К ее удивлению, услышав эти слова, Эльза рассердилась еще больше.
— Что за глупая болтовня! — выругалась она и так туго затянула тесемки на платье Элизабет, что девушка едва могла дышать. Воспользовавшись тем, что Эльза отвернулась, чтобы взять плащ, Элизабет быстро повесила украшение себе на шею, пока мадам не начала убеждать ее, что лучше оставить медальон в сундуке. Надев неприметную темную накидку, Элизабет последовала за секретарем в дом настоятеля. Мужчина не обмолвился с ней ни словом, время от времени поглядывая на нее с неодобрением. Проведя ее в ту же комнату, что и в прошлый раз, секретарь оставил ее одну.
Второй визит очень походил на первый. Элизабет снова коротала время за чтением в роскошных покоях. Ее услуги заказал престарелый папский легат, который хотел, чтобы после всего она осталась спать в его кровати. Зачем он приехал в Вюрцбург и о чем говорил с представителями капитула, Элизабет узнать не удалось. Она была с ним приветлива и выполняла его скромные желания, как и в их первую встречу. Но в этот раз она сразу настояла на выдаче ей причитающейся суммы, чтобы на следующее утро не искать своего заказчика.

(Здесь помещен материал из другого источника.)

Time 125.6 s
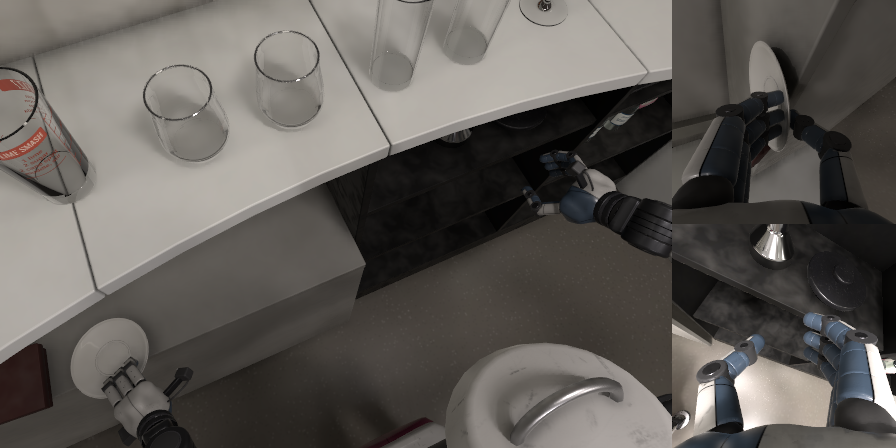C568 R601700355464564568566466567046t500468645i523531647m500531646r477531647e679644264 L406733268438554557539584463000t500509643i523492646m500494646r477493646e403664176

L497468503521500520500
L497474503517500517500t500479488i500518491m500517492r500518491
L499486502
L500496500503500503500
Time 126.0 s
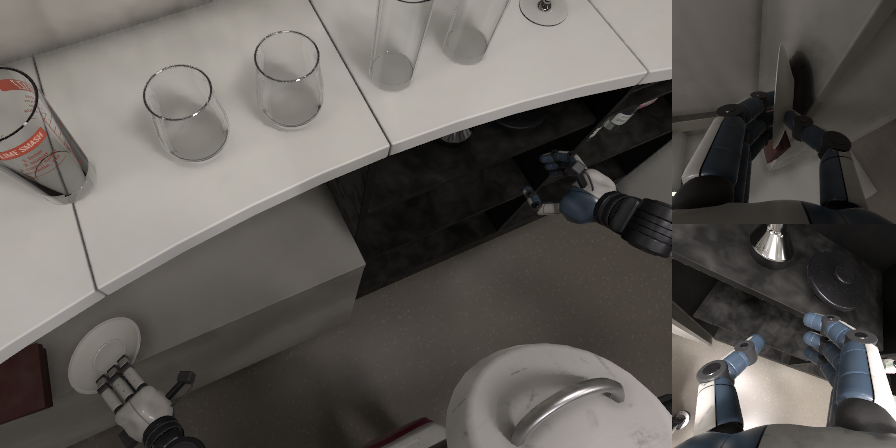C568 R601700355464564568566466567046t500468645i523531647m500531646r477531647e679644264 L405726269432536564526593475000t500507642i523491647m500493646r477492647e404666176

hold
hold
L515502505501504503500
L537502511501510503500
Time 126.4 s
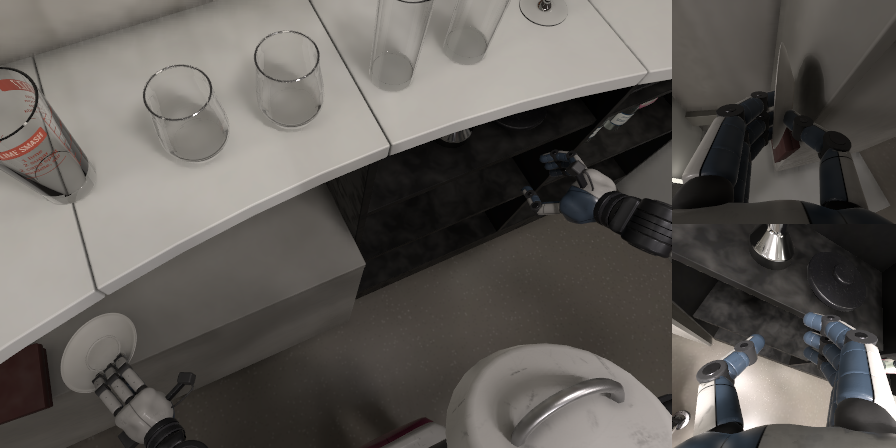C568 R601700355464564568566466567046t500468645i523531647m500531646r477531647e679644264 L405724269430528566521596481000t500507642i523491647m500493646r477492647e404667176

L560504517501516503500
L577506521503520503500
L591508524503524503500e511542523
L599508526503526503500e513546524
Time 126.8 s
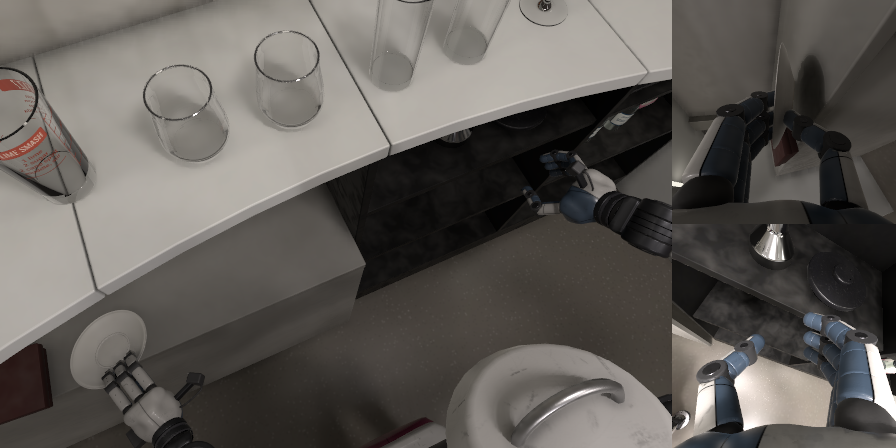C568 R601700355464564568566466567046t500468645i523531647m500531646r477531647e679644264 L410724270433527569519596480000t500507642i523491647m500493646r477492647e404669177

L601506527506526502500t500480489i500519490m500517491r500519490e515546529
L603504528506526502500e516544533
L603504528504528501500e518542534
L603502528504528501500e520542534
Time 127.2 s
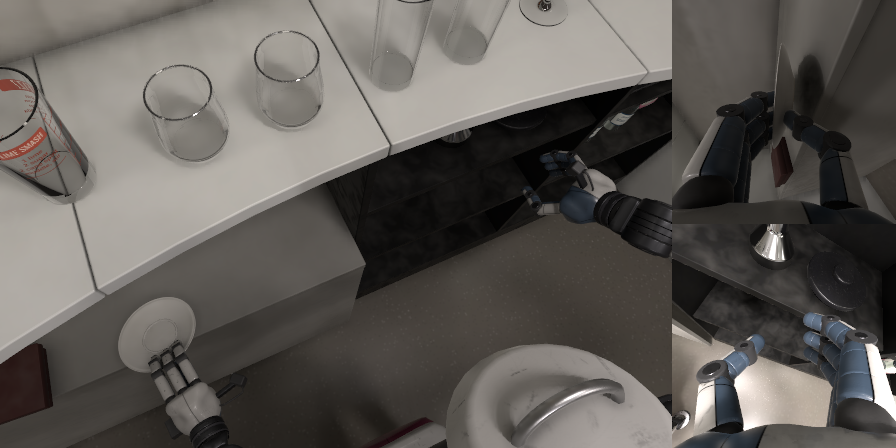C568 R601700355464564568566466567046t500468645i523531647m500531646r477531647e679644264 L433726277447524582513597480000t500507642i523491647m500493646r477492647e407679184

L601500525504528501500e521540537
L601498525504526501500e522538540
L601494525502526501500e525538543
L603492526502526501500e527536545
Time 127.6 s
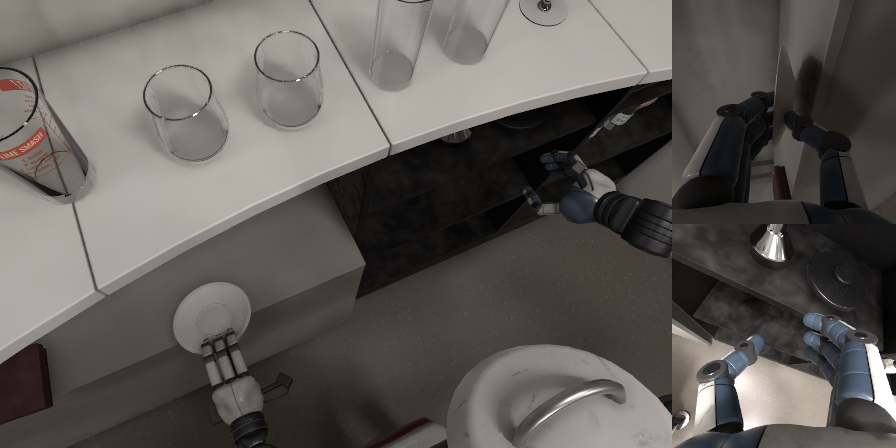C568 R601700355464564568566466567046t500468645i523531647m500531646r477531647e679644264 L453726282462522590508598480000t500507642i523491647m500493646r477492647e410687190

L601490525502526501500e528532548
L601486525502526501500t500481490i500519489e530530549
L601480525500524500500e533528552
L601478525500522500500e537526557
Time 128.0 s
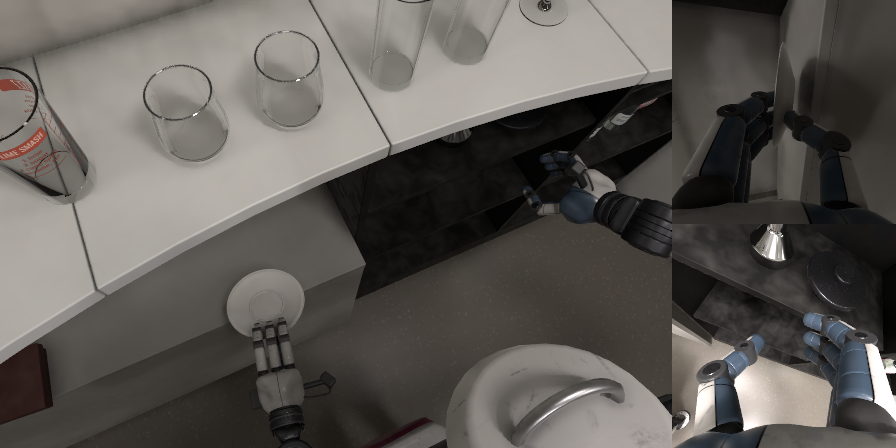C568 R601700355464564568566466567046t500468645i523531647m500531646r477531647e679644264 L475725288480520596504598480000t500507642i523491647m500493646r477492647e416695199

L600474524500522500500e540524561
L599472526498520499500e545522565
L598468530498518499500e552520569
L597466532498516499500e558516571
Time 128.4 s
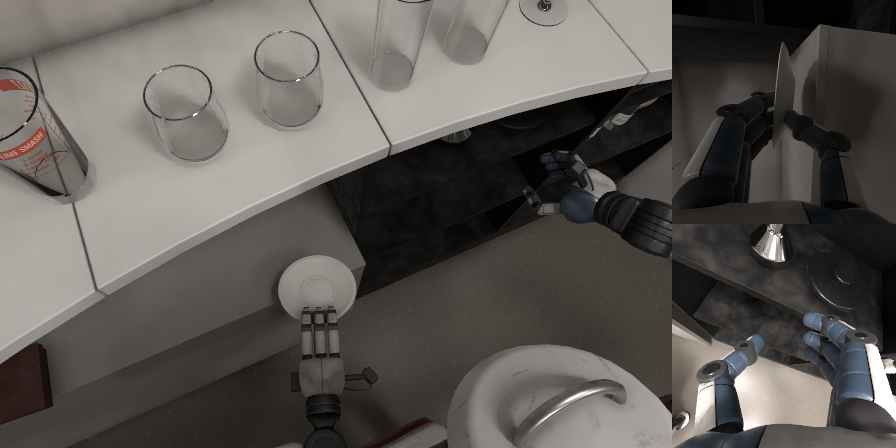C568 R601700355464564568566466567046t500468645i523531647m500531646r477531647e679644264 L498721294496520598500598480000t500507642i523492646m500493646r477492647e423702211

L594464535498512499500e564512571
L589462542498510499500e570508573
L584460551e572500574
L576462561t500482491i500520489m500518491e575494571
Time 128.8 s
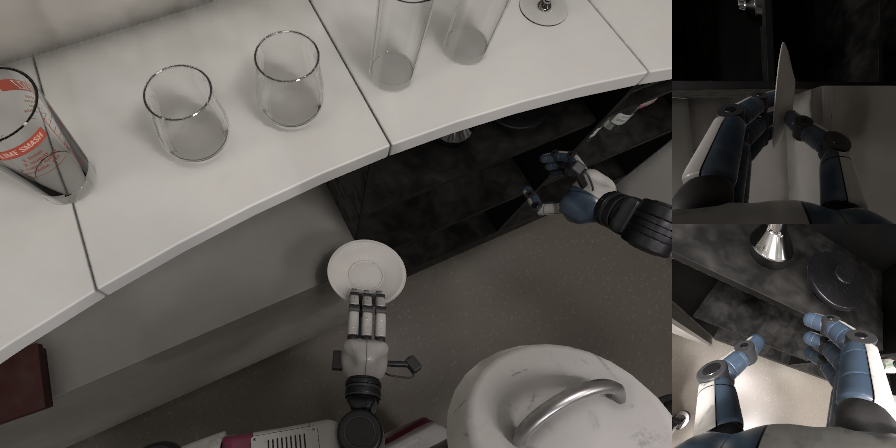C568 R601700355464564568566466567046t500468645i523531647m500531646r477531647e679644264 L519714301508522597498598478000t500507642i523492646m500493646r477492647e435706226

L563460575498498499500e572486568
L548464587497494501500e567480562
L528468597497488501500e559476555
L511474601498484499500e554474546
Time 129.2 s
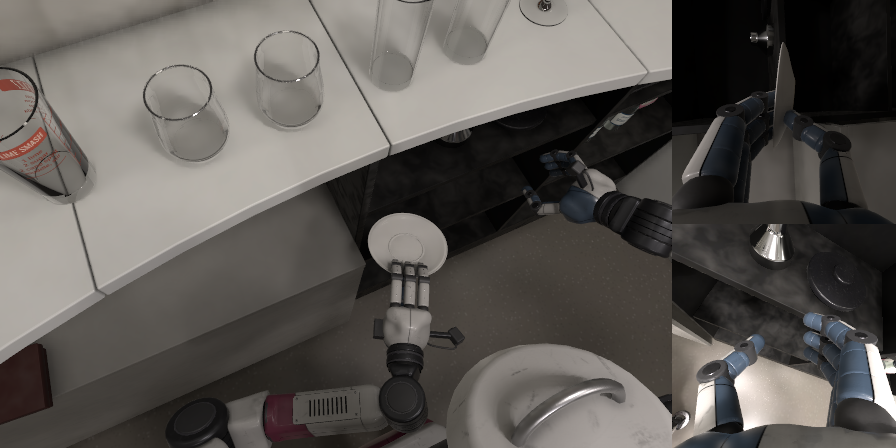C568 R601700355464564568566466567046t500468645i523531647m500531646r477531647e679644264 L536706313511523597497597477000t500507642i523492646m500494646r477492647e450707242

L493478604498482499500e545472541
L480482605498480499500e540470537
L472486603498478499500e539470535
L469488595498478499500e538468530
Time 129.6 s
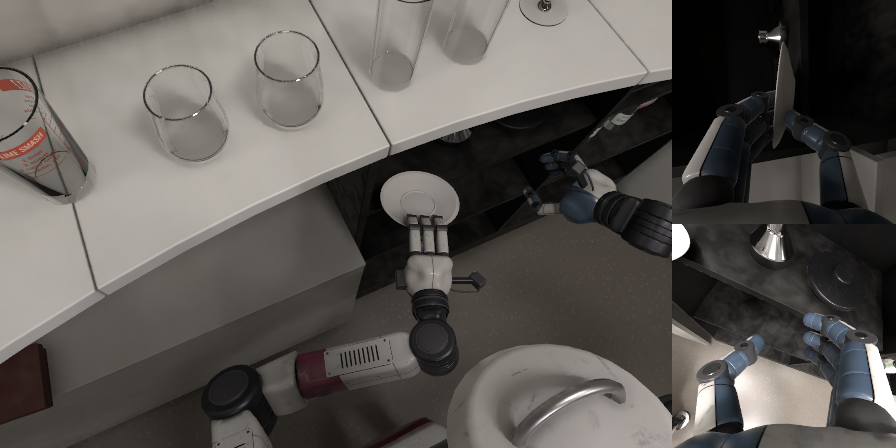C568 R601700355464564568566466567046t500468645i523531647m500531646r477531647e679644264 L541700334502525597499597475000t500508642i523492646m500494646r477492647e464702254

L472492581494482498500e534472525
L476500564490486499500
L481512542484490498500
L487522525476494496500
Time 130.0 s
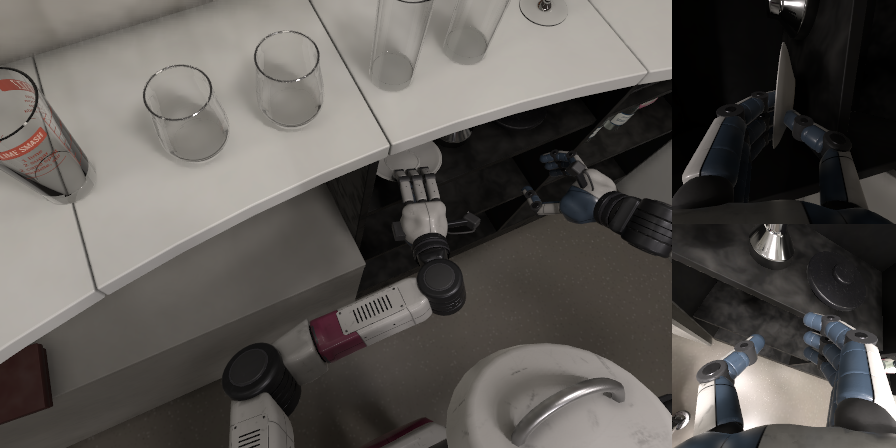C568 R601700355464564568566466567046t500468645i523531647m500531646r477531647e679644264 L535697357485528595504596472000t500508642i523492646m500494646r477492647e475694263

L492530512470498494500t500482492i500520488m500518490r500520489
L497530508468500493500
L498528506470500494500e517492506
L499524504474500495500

— Господину настоятелю не понравится, если я пойду к нему в собор, чтобы потребовать оплату за мои ночные услуги! — сказала она секретарю, когда они поднимались по лестнице, и вызывающе посмотрела на него.
— Не стоит наглеть, — возмущенно ответил он. — Это был бы скандал и вызов обществу!
Элизабет не стала с ним спорить о том, кто в этой ситуации допускает более серьезное нарушение правил — настоятель и легат, велевшие привести им шлюху, или требующая оплату шлюха. Тем не менее секретарь отсчитал ей монеты, прежде чем выйти из комнаты, и еще раз предупредил ее об ужасных последствиях, если она осмелится не выполнить свои обязательства или неуважительно отнесется к гостю.
Рано утром Элизабет собралась домой. Солнце еще не встало, и в городе было безлюдно. Элизабет наслаждалась свежим утренним воздухом, таким прозрачным и чистым, и сама себе казалась грязной, хотя почти каждый день мылась, что вызывало непонимание или насмешки шлюх. Элизабет так и не приняла окончательно свою новую жизнь. По крайней мере, она вела себя не так, как другие девушки мадам.
Когда Элизабет пришла в бордель, девушки еще спали. Она услышала знакомые шорохи, и в нос ударил запах старого дома, вперемешку с запахом вина, пота, душистой воды и выделений человеческого организма, — это был запах, который по утрам назойливо висел в воздухе. Только за день с распахнутой дверью он немного выветрился.
Элизабет разделась и легла рядом с Жанель на их общую кровать. Крепко сжав в руке золотой медальон, она заснула.